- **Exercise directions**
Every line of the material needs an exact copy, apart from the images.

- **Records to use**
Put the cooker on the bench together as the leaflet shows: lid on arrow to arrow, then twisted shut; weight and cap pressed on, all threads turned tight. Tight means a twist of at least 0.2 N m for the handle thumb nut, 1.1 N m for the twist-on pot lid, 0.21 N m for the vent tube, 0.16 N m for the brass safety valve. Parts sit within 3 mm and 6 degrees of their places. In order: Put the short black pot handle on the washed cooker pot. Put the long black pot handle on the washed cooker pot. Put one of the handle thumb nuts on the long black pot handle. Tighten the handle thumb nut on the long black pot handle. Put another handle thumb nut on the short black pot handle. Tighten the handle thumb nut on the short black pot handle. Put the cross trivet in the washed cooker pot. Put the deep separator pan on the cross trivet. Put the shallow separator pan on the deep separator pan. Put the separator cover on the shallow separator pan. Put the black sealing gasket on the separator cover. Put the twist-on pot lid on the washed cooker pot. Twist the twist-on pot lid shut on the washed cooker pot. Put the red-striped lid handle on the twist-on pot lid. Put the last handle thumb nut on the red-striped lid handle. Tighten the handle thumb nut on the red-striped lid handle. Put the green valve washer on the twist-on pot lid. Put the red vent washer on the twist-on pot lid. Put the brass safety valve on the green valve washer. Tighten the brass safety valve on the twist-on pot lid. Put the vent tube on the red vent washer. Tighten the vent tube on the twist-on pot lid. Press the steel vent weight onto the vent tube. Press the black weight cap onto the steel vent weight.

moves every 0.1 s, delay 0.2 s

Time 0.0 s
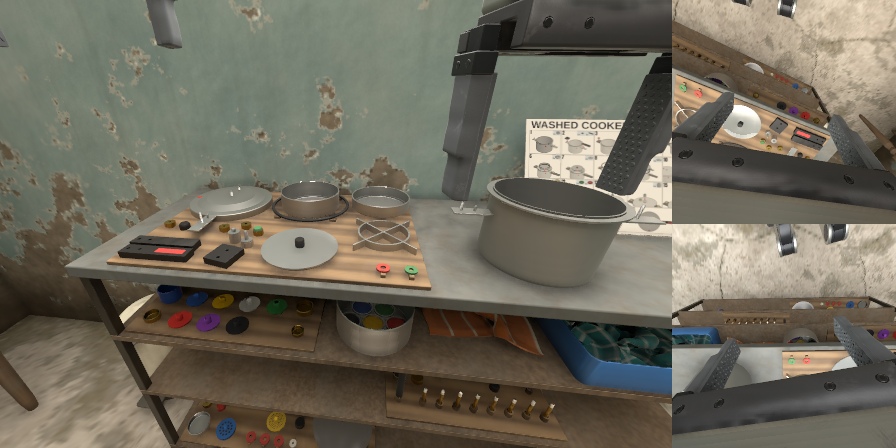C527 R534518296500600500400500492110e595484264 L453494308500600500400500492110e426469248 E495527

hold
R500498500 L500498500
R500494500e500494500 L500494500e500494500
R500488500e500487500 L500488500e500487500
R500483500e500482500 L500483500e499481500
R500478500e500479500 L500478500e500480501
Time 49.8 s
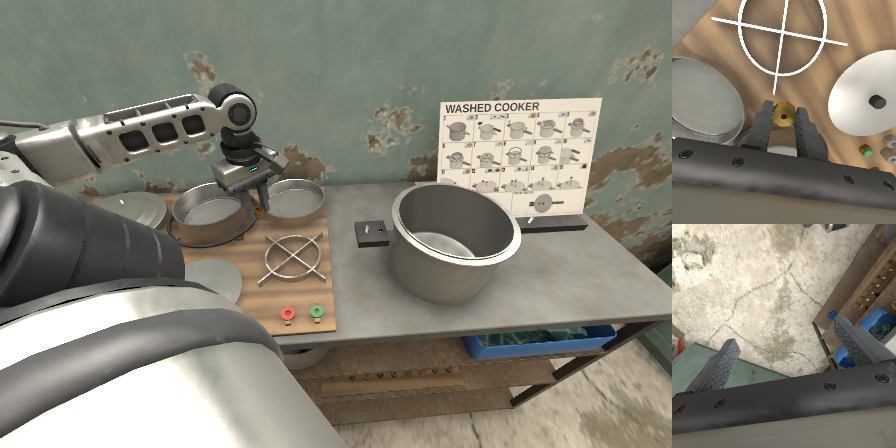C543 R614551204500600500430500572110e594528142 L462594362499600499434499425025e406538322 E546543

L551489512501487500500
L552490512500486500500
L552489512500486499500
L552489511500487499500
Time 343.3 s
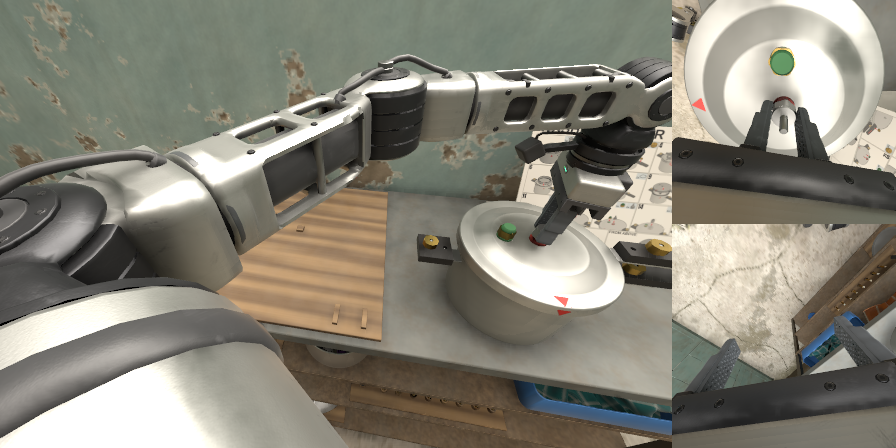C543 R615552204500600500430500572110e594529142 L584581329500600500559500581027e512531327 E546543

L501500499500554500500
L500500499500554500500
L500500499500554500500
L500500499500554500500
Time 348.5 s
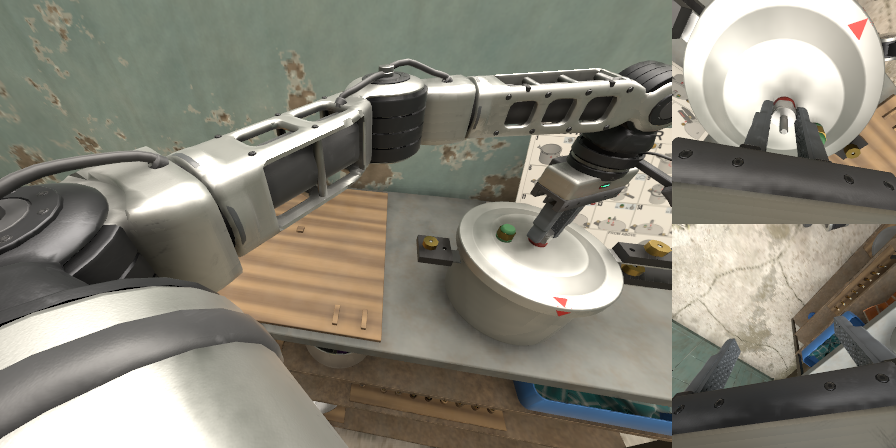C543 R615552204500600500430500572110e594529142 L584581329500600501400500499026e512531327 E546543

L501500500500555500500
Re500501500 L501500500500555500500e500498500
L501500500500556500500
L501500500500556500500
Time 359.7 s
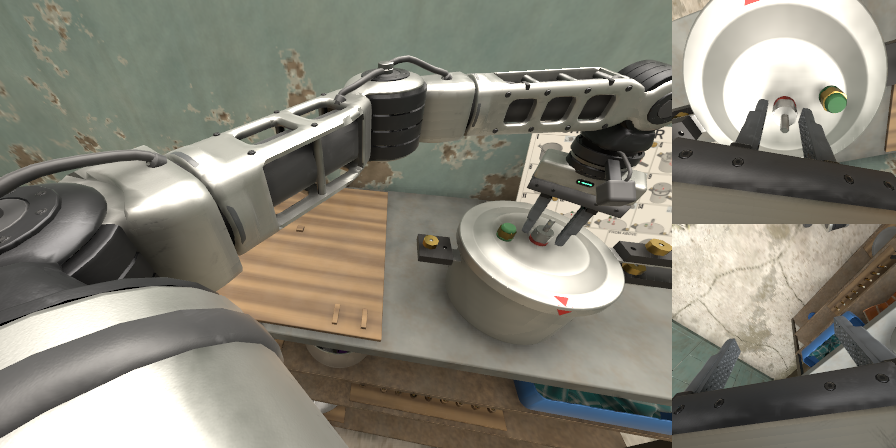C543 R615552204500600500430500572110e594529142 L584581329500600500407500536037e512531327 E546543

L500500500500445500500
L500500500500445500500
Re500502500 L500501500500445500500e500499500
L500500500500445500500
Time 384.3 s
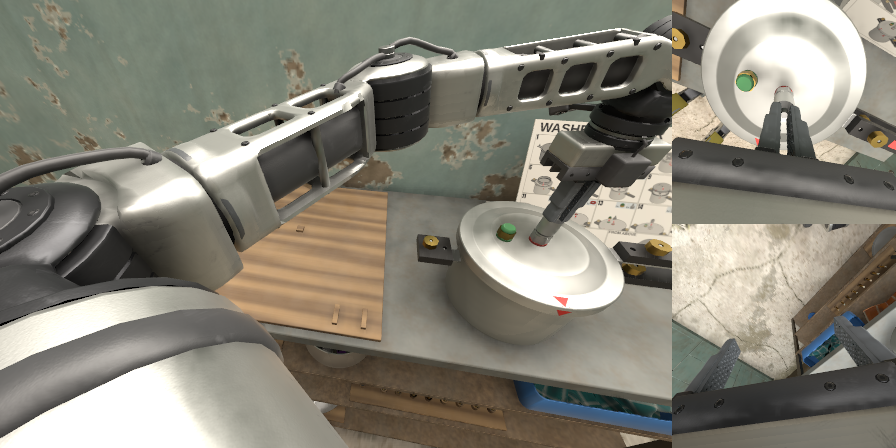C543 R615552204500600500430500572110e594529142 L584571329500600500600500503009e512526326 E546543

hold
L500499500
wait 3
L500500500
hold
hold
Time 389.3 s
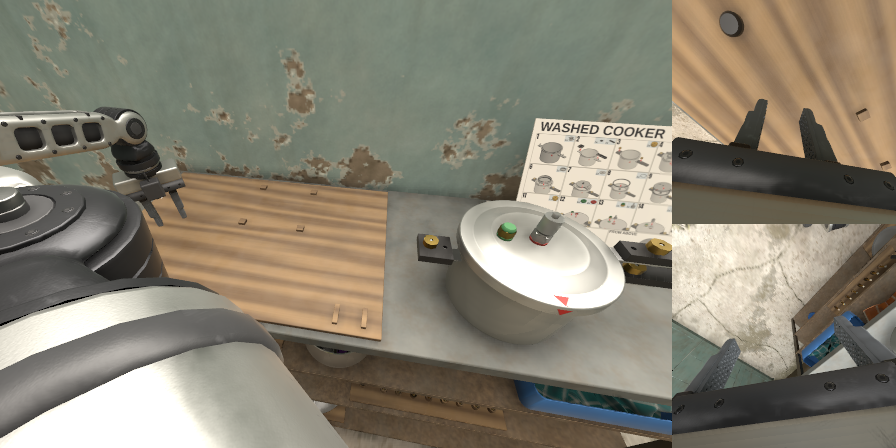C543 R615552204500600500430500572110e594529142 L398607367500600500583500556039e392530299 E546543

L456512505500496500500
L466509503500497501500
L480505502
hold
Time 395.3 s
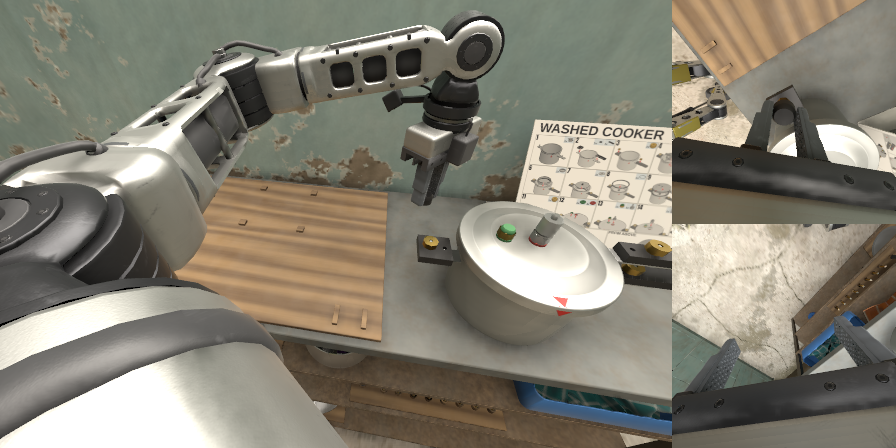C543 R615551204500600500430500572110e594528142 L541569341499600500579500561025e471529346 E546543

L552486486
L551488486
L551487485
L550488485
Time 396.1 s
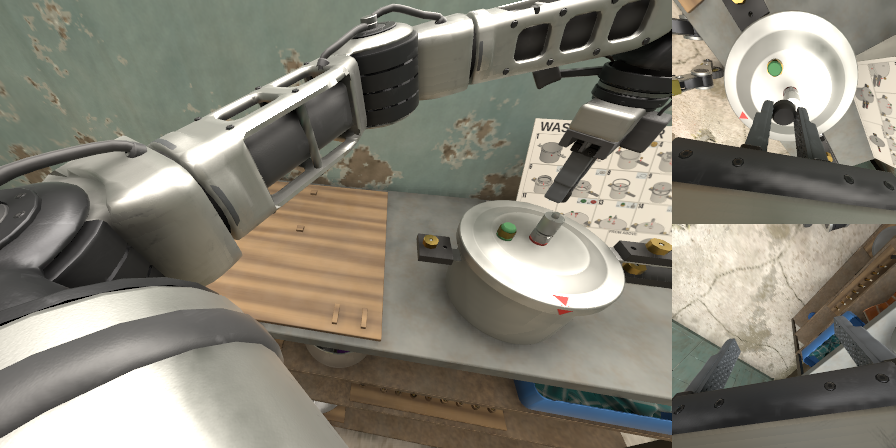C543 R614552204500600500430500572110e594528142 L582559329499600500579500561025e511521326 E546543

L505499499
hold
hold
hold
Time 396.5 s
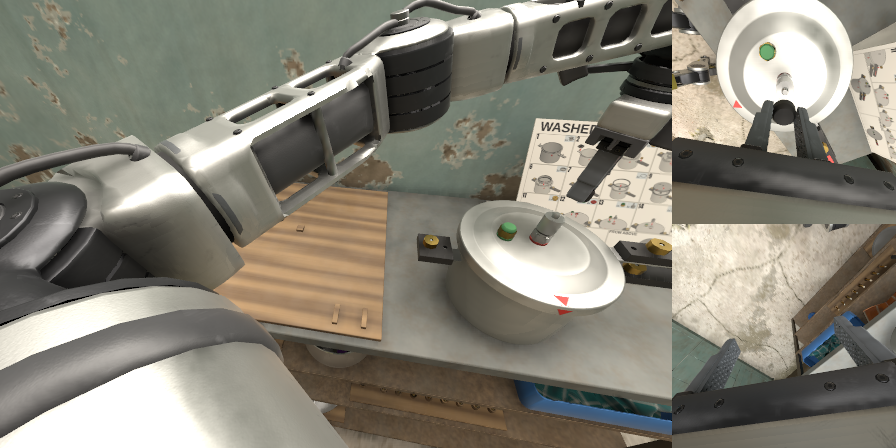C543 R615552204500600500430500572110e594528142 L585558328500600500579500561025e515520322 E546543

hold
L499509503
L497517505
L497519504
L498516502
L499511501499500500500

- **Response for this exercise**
Put the cooker on the bench together as the leaflet shows: lid on arrow to arrow, then twisted shut; weight and cap pressed on, all threads turned tight. Tight means a twist of at least 0.2 N m for the handle thumb nut, 1.1 N m for the twist-on pot lid, 0.21 N m for the vent tube, 0.16 N m for the brass safety valve. Parts sit within 3 mm and 6 degrees of their places. In order: Put the short black pot handle on the washed cooker pot. Put the long black pot handle on the washed cooker pot. Put one of the handle thumb nuts on the long black pot handle. Tighten the handle thumb nut on the long black pot handle. Put another handle thumb nut on the short black pot handle. Tighten the handle thumb nut on the short black pot handle. Put the cross trivet in the washed cooker pot. Put the deep separator pan on the cross trivet. Put the shallow separator pan on the deep separator pan. Put the separator cover on the shallow separator pan. Put the black sealing gasket on the separator cover. Put the twist-on pot lid on the washed cooker pot. Twist the twist-on pot lid shut on the washed cooker pot. Put the red-striped lid handle on the twist-on pot lid. Put the last handle thumb nut on the red-striped lid handle. Tighten the handle thumb nut on the red-striped lid handle. Put the green valve washer on the twist-on pot lid. Put the red vent washer on the twist-on pot lid. Put the brass safety valve on the green valve washer. Tighten the brass safety valve on the twist-on pot lid. Put the vent tube on the red vent washer. Tighten the vent tube on the twist-on pot lid. Press the steel vent weight onto the vent tube. Press the black weight cap onto the steel vent weight.

moves every 0.1 s, delay 0.2 s

Time 0.0 s
C527 R534518296500600500400500492110e595484264 L453494308500600500400500492110e426469248 E495527

hold
R500498500 L500498500
R500494500e500494500 L500494500e500494500
R500488500e500487500 L500488500e500487500
R500483500e500482500 L500483500e499481500
R500478500e500479500 L500478500e500480501
Time 49.8 s
C543 R614551204500600500430500572110e594528142 L462594362499600499434499425025e406538322 E546543

L551489512501487500500
L552490512500486500500
L552489512500486499500
L552489511500487499500
Time 343.3 s
C543 R615552204500600500430500572110e594529142 L584581329500600500559500581027e512531327 E546543

L501500499500554500500
L500500499500554500500
L500500499500554500500
L500500499500554500500
Time 348.5 s
C543 R615552204500600500430500572110e594529142 L584581329500600501400500499026e512531327 E546543

L501500500500555500500
Re500501500 L501500500500555500500e500498500
L501500500500556500500
L501500500500556500500
Time 359.7 s
C543 R615552204500600500430500572110e594529142 L584581329500600500407500536037e512531327 E546543

L500500500500445500500
L500500500500445500500
Re500502500 L500501500500445500500e500499500
L500500500500445500500
Time 384.3 s
C543 R615552204500600500430500572110e594529142 L584571329500600500600500503009e512526326 E546543

hold
L500499500
wait 3
L500500500
hold
hold
Time 389.3 s
C543 R615552204500600500430500572110e594529142 L398607367500600500583500556039e392530299 E546543

L456512505500496500500
L466509503500497501500
L480505502
hold
Time 395.3 s
C543 R615551204500600500430500572110e594528142 L541569341499600500579500561025e471529346 E546543

L552486486
L551488486
L551487485
L550488485
Time 396.1 s
C543 R614552204500600500430500572110e594528142 L582559329499600500579500561025e511521326 E546543

L505499499
hold
hold
hold
Time 396.5 s
C543 R615552204500600500430500572110e594528142 L585558328500600500579500561025e515520322 E546543

hold
L499509503
L497517505
L497519504
L498516502
L499511501499500500500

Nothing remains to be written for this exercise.